There should be monuments, there should be odes,
to the nameless heroes who took it first,
to the first flaker of flints
who forgot his dinner,
the first collector of sea-shells
to remain celibate.
Where should we be but for them?
Auden paints a picture of creation as vocation – an experience which causes us to “ignore the appetitive goddesses” (generative things like dinner, sex, money, profits) in favour of attending to the material world in such a way that we give birth to something beautiful, and, importantly, something new, even if this means sacrifice (notice that Phocas, Barbara and Saturnino are all martyrs). Where should we be but for them? Animals at worst. Barbarians at best. Here’s Auden again:
Feral still, un-housetrained, still
wandering through forests without
a consonant to our names,
slaves of Dame Kind, lacking
all notion of a city
Of course for most of us, this ignorance of appetite isn’t permanent or total. The flaker of flint was crafting a spear head to hunt mammoth for dinner after all. Bodies can’t ignore their appetites, and neither can the social institutions that have a name drawn from the same root as the body: "corporations."
But Auden is right to note that when we create, either alone or together in corporations, we get carried away; we are "rapt." Our attentiveness to the material world and our development of it points beyond the strictly material and appetitive; it is a culturally generative, civilizational drive.
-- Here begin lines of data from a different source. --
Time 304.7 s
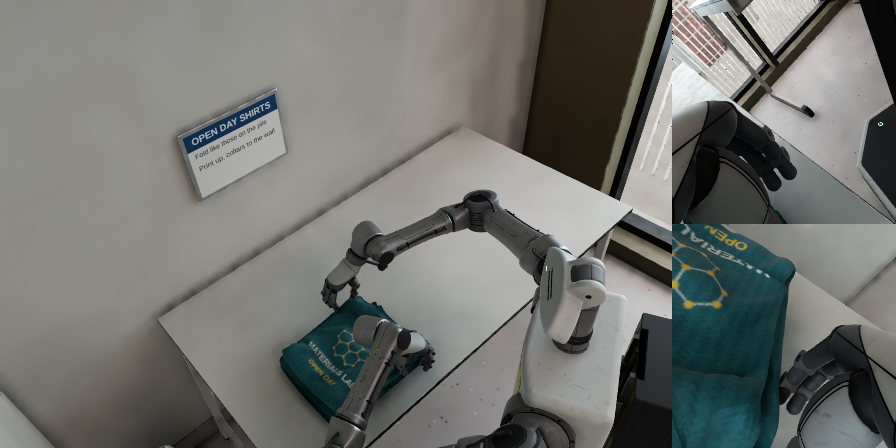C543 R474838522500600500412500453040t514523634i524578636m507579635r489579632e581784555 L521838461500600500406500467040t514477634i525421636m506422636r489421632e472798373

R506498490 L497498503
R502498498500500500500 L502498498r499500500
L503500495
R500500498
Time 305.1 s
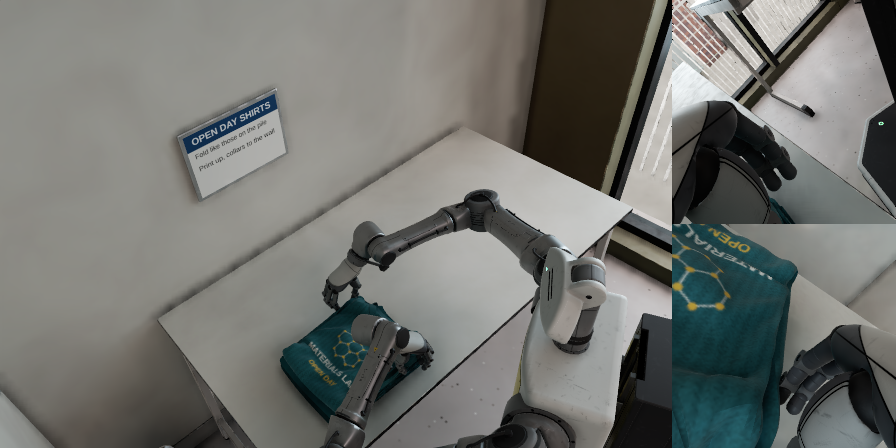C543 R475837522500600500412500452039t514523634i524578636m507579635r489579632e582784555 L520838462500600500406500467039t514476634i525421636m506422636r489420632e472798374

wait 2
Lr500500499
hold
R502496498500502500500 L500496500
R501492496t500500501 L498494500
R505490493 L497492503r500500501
It is, a social drive; a drive towards the city which ultimately, as Robert Farrar Cappon notes in the last chapter of his book on the same theme – "the Supper of the Lamb" – points to another, celestial, city. This drive can be directed immanently – as if human creativity will itself bring about that celestial city on earth – or it can be directed towards a god, or the God. But let us not take an impoverished view of business offered by many that ignores this drive. It is always present. Profit is a means, not an end.
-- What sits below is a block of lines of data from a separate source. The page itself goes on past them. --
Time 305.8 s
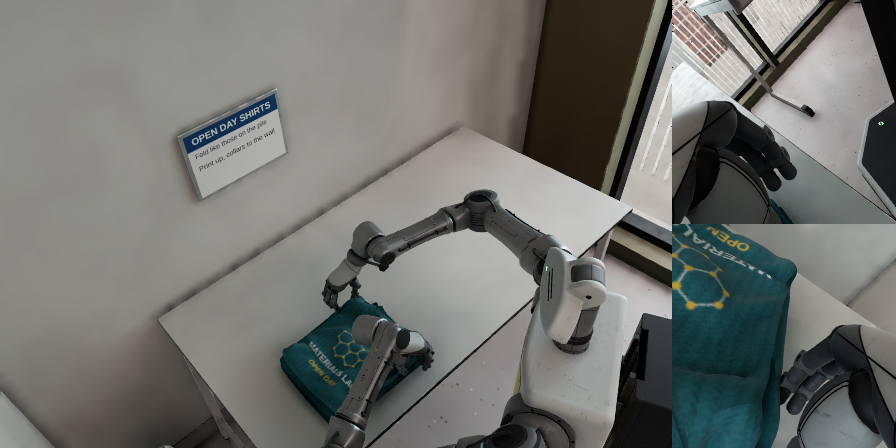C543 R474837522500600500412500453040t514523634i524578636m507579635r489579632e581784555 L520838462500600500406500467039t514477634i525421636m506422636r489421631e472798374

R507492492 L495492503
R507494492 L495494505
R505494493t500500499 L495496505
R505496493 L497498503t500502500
I’d like to end with a short note about freedom. The relentless pursuit of profit is not a moral obligation, it is a choice, and likely one that will enslave rather than liberate a company or an individual. Again, growing companies, creating more, creating better things is something to be admired and encouraged. But consider the example of Bill Watterson, the creator of Calvin and Hobbes, whose personal decisions can, and should, be extended to the world of business.
"As my comic strip became popular, the pressure to capitalize on that popularity increased to the point where I was spending almost as much time screaming at executives as drawing. Cartoon merchandising is a $12 billion dollar a year industry and the syndicate understandably wanted a piece of that pie. But the more I thought about what they wanted to do with my creation, the more inconsistent it seemed with the reasons I draw cartoons.
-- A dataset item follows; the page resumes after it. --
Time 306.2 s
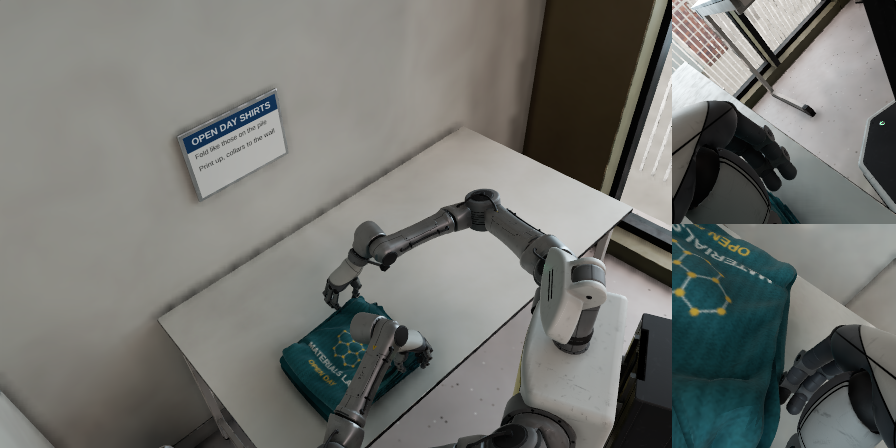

"The so-called 'opportunity' I faced would have meant giving up my individual voice for that of a money-grubbing corporation. It would have meant my purpose in writing was to sell things, not say things. My pride in craft would be sacrificed to the efficiency of mass production and the work of assistants. Authorship would become committee decision. Creativity would become work for pay. Art would turn into commerce. In short, money was supposed to supply all the meaning I'd need.
"In a culture that relentlessly promotes avarice and excess as the good life, a person happy doing his own work is usually considered an eccentric, if not a subversive.
"Ambition is only understood if it's to rise to the top of some imaginary ladder of success. Someone who takes an undemanding job because it affords him the time to pursue other interests and activities is considered a flake. A person who abandons a career in order to stay home and raise children is considered not to be living up to his potential, as if a job title and salary are the sole measure of human worth.
"To invent your own life's meaning is not easy, but it's still allowed, and I think you'll be happier for the trouble."
Those, friends, are the words of a free man. And those who love freedom would do well to follow his lead both in their personal lives, but also in the way they think about business.